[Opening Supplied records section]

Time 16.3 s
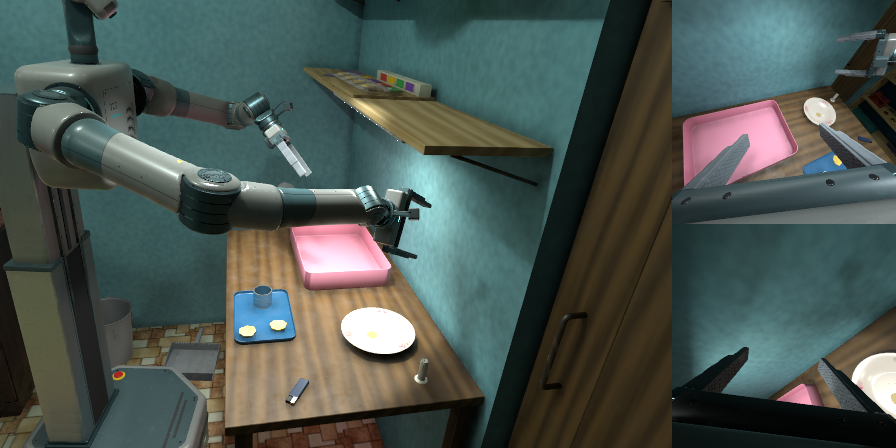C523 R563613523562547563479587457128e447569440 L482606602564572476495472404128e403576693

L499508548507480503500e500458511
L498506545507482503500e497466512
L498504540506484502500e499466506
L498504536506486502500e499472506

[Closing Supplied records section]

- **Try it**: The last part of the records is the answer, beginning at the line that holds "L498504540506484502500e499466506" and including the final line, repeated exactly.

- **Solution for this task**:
L498504540506484502500e499466506
L498504536506486502500e499472506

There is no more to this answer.